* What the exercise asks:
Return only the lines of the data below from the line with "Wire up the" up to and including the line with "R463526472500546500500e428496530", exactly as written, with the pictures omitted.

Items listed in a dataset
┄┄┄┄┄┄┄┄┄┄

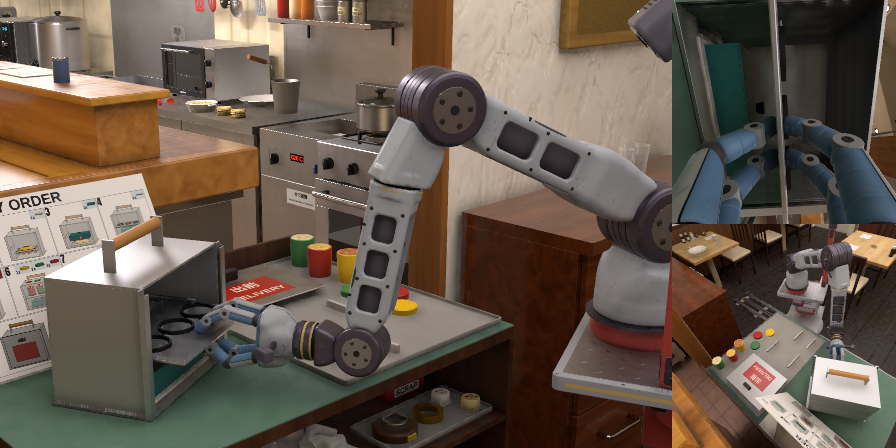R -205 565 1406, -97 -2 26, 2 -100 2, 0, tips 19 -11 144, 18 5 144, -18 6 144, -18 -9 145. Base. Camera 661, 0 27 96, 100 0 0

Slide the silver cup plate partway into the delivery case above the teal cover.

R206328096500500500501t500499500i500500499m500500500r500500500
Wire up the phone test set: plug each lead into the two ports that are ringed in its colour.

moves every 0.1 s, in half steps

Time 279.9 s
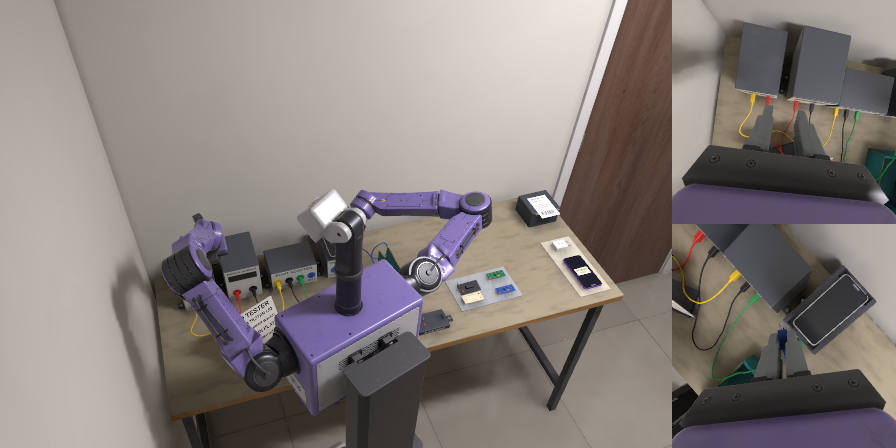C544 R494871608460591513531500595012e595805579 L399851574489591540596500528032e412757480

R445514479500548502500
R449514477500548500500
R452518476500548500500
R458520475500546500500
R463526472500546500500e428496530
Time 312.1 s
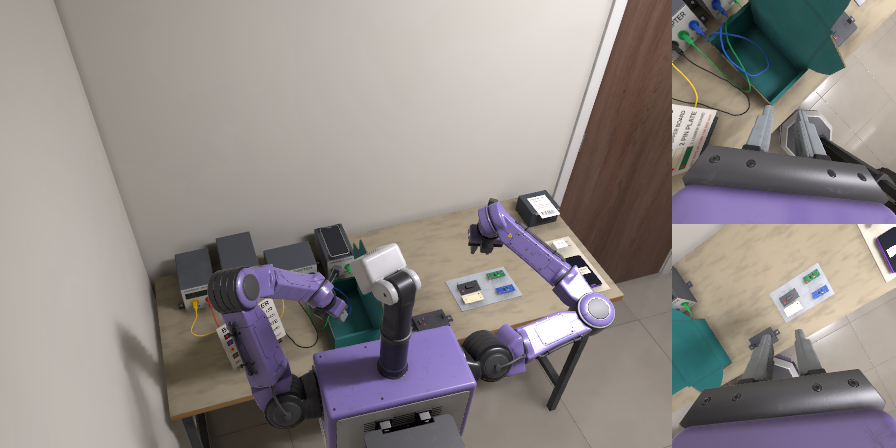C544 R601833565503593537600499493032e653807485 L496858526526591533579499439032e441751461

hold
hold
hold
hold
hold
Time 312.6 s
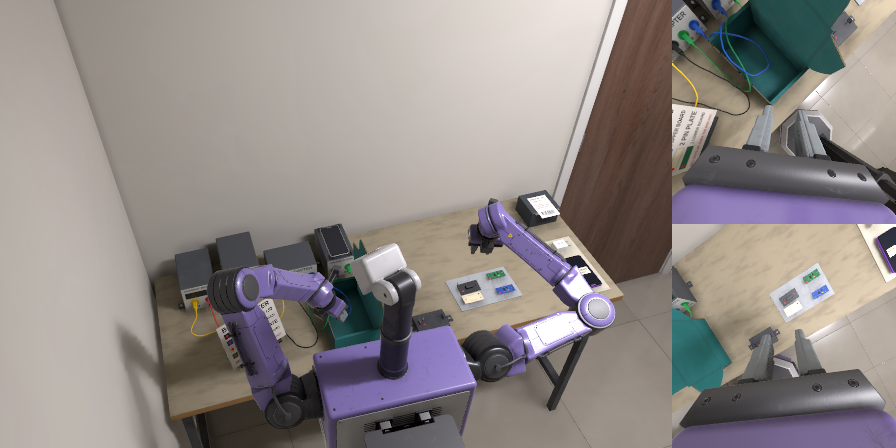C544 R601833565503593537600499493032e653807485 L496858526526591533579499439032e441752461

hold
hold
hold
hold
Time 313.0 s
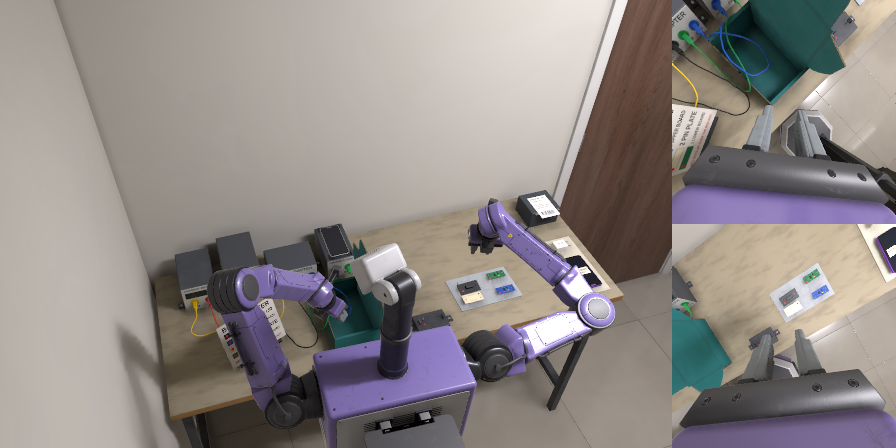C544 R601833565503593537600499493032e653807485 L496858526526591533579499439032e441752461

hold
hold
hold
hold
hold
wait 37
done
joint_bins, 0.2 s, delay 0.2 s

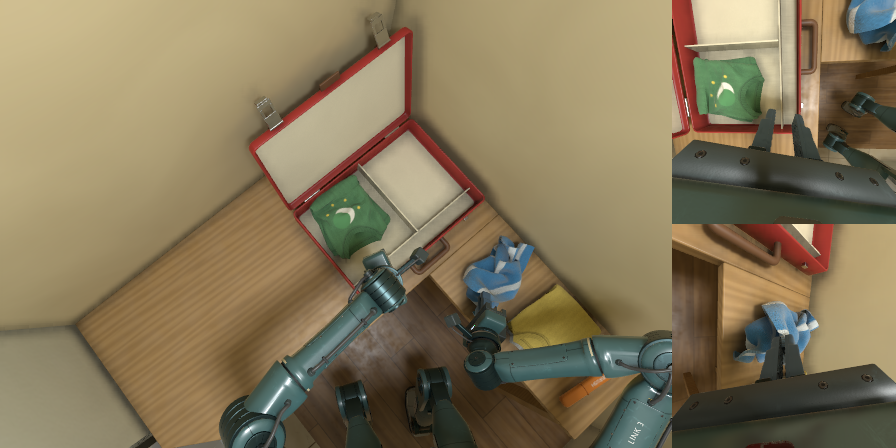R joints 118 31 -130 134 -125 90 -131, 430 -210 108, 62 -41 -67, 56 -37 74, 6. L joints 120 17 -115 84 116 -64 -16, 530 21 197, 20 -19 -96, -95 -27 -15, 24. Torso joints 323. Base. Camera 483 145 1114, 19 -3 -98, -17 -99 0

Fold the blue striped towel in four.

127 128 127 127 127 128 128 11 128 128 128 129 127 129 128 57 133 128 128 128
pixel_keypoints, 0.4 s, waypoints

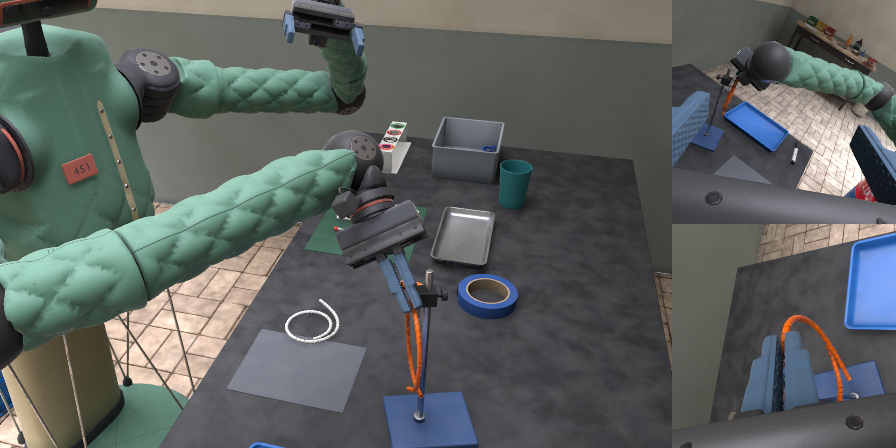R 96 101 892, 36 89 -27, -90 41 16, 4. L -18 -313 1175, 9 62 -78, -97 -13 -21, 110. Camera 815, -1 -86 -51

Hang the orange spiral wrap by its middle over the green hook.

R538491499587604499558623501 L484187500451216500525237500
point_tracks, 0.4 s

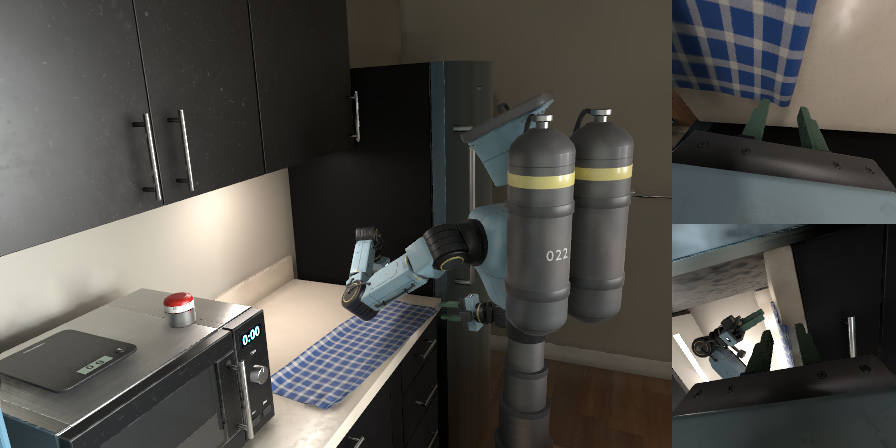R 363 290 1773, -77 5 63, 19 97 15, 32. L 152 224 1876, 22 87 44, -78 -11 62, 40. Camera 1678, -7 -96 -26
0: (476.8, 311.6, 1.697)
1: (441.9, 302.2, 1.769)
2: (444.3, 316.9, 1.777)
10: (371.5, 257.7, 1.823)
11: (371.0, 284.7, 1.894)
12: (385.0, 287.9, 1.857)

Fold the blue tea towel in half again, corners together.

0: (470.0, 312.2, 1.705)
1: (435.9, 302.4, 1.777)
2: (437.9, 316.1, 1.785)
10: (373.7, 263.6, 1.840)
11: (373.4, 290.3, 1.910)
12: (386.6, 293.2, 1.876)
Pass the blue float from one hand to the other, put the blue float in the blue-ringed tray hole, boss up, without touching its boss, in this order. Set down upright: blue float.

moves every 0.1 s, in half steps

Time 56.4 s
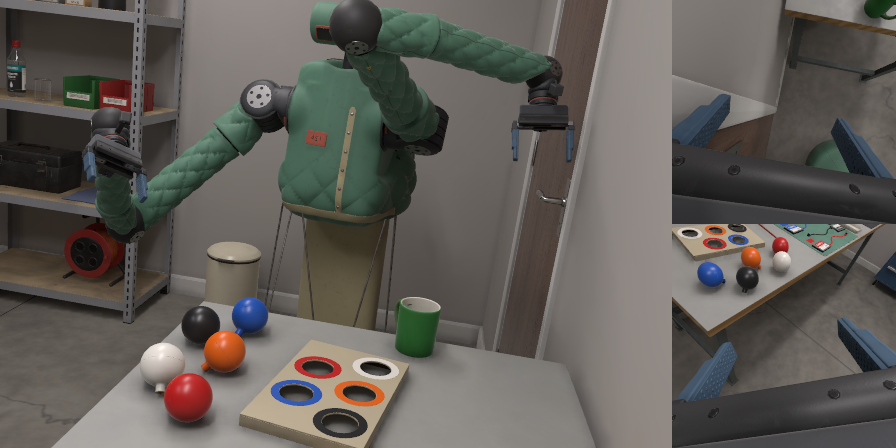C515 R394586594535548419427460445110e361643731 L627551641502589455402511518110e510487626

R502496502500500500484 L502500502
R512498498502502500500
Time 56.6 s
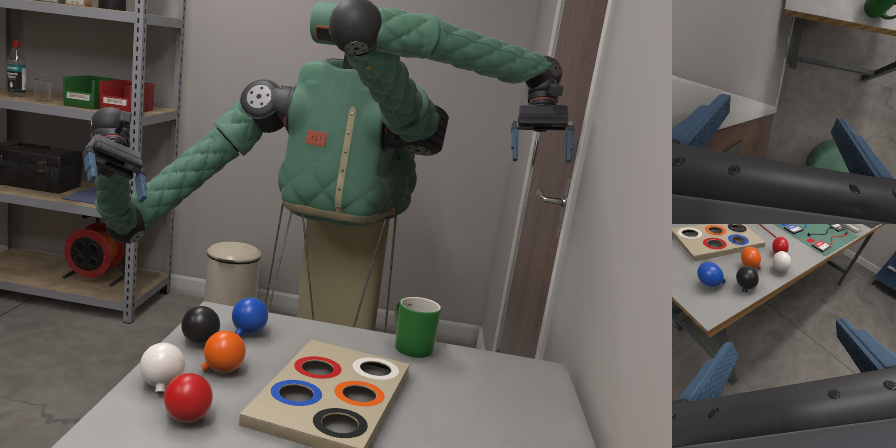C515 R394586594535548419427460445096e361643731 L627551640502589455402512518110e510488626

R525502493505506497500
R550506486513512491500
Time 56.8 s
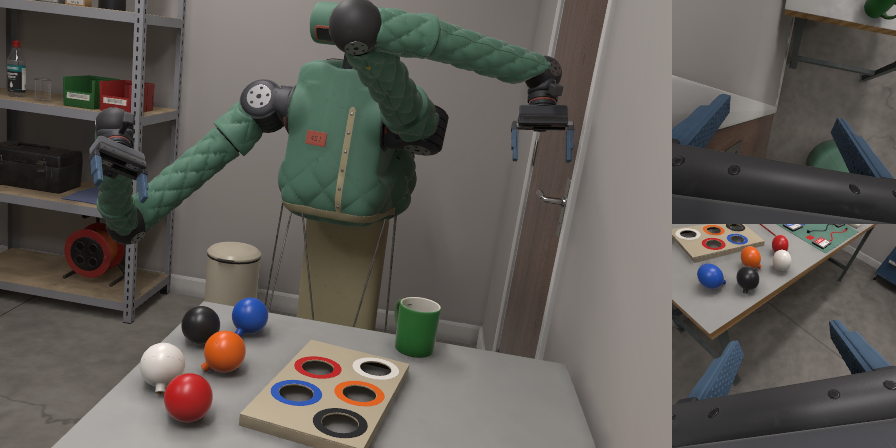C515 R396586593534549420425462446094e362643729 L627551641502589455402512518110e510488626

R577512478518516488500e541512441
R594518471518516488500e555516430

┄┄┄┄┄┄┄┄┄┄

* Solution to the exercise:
Wire up the phone test set: plug each lead into the two ports that are ringed in its colour.

moves every 0.1 s, in half steps

Time 279.9 s
C544 R494871608460591513531500595012e595805579 L399851574489591540596500528032e412757480

R445514479500548502500
R449514477500548500500
R452518476500548500500
R458520475500546500500
R463526472500546500500e428496530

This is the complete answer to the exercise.